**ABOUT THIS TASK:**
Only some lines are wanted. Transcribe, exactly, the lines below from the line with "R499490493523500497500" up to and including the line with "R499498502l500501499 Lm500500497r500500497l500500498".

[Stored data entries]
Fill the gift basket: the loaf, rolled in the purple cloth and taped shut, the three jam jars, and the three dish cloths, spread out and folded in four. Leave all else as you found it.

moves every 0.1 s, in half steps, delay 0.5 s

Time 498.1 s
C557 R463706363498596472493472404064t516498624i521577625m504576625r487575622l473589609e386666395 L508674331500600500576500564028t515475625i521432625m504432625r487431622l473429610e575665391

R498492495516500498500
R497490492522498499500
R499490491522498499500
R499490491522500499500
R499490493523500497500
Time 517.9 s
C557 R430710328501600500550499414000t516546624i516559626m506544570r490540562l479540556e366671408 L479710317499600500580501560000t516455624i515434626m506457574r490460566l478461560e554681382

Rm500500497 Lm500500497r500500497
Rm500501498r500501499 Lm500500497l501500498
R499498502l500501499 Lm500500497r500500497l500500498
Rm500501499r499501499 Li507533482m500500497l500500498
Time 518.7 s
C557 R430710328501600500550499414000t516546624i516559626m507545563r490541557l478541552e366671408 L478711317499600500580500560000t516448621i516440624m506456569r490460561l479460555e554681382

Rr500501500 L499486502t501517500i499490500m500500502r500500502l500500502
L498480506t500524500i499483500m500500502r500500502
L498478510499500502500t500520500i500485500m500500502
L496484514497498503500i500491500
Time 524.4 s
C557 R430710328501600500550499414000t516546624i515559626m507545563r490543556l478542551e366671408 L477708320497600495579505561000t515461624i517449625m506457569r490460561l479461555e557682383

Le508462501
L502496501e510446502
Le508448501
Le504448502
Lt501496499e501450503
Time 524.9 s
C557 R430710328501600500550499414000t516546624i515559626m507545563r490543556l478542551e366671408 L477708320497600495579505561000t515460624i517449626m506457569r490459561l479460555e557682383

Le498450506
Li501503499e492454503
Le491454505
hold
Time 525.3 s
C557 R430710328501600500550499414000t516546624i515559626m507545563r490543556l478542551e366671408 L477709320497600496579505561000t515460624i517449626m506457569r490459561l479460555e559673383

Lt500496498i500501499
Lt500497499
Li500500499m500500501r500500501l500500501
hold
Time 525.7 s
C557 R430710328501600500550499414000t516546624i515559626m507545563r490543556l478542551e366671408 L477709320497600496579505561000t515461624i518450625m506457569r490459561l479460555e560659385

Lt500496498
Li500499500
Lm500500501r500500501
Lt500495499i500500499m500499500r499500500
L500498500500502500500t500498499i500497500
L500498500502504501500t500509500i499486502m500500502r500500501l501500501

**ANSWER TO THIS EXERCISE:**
R499490493523500497500
Time 517.9 s
C557 R430710328501600500550499414000t516546624i516559626m506544570r490540562l479540556e366671408 L479710317499600500580501560000t516455624i515434626m506457574r490460566l478461560e554681382

Rm500500497 Lm500500497r500500497
Rm500501498r500501499 Lm500500497l501500498
R499498502l500501499 Lm500500497r500500497l500500498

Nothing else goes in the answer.